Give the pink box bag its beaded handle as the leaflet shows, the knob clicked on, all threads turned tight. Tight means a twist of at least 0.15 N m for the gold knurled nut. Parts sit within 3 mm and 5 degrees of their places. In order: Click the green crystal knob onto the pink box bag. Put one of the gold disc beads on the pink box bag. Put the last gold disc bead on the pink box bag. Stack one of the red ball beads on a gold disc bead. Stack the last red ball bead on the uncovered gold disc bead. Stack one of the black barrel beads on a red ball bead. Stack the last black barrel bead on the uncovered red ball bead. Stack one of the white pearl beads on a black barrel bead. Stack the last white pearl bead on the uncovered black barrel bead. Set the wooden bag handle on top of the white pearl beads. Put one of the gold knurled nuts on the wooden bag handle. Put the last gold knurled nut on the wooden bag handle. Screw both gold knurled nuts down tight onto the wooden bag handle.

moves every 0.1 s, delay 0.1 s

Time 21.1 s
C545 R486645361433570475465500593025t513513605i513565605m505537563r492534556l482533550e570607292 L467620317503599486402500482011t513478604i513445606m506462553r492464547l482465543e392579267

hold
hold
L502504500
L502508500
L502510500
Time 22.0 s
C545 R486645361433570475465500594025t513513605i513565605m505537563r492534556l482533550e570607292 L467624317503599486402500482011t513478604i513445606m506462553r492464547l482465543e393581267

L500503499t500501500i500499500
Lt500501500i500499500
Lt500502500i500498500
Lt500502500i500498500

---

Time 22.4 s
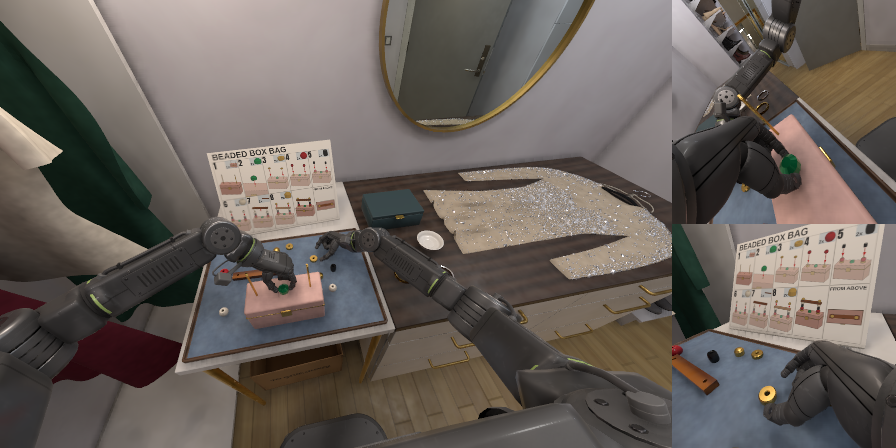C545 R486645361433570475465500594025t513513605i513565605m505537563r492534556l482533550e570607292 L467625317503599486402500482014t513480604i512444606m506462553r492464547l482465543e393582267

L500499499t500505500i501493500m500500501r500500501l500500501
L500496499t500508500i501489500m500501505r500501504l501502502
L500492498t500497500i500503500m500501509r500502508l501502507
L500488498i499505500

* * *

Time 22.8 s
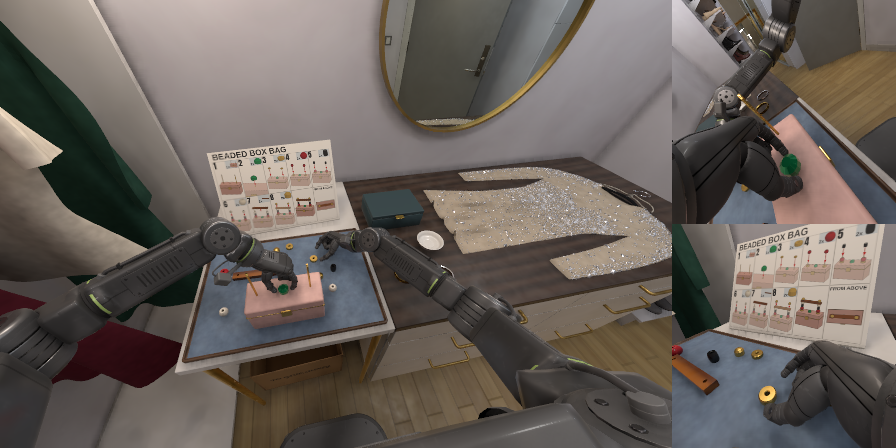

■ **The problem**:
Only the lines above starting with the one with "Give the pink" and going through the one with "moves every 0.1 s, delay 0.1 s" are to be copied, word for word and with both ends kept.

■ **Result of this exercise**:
Give the pink box bag its beaded handle as the leaflet shows, the knob clicked on, all threads turned tight. Tight means a twist of at least 0.15 N m for the gold knurled nut. Parts sit within 3 mm and 5 degrees of their places. In order: Click the green crystal knob onto the pink box bag. Put one of the gold disc beads on the pink box bag. Put the last gold disc bead on the pink box bag. Stack one of the red ball beads on a gold disc bead. Stack the last red ball bead on the uncovered gold disc bead. Stack one of the black barrel beads on a red ball bead. Stack the last black barrel bead on the uncovered red ball bead. Stack one of the white pearl beads on a black barrel bead. Stack the last white pearl bead on the uncovered black barrel bead. Set the wooden bag handle on top of the white pearl beads. Put one of the gold knurled nuts on the wooden bag handle. Put the last gold knurled nut on the wooden bag handle. Screw both gold knurled nuts down tight onto the wooden bag handle.

moves every 0.1 s, delay 0.1 s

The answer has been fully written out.